Considering the compost heap of elements that conspire to give this film a distinct whiff of failure, why the two stars? Several elements, including the original uniqueness of the murder technique, the cinematography, and the incredible soundtrack conspire to make the film bearable, even interesting in parts. Depicting the beauty of Stanley’s chosen lake, vast water panoramas, and a strangely haunting depiction of the actual garden, the cinematography is surprisingly well done considering the budget for this film could easily fit on my student debit card.
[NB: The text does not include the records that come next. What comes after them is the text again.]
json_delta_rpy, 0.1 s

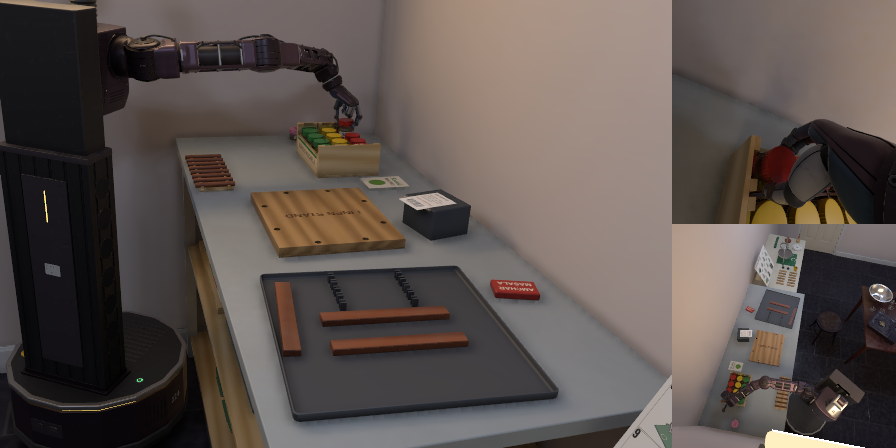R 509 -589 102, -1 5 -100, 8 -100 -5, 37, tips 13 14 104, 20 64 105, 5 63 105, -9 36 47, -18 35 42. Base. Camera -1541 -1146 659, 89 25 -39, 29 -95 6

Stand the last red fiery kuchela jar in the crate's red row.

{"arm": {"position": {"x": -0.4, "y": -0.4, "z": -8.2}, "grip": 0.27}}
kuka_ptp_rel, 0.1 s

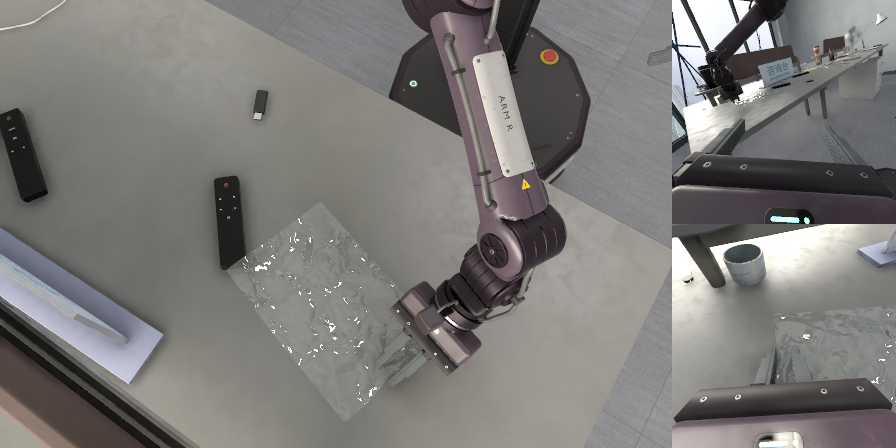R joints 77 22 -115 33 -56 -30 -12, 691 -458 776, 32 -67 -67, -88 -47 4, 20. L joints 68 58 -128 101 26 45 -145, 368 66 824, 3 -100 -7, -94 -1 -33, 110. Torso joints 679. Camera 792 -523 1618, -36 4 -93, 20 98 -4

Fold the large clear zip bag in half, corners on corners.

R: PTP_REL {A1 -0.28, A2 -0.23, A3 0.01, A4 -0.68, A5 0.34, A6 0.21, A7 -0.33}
While the garden of ghouls wasn’t especially realistic (considering that none of the corpses had rotted or shown signs of fish), the bright colors, water clarity, and the strange poses of the well dressed corpses was almost haunting and disturbingly beautiful.
Likewise, the chilling song that played throughout the film was very atmospheric and strangely catchy. “Cure” an alternative rock beat (preformed by a Celtic band) is a tune that I will be seeking out for my CD collection. Combined with the scenery and the macabre theme of the movie, the song pulled the few well done elements together giving the movie promise that, sadly, failed. Worthy of the Chiller Channel Cheesefest, Cabin by the Lake aspires for greatness and instead does a dizzying dive into disappointing drivel. It’s okay-ish in segments, but overall isn’t worth watching. Rent, don’t buy.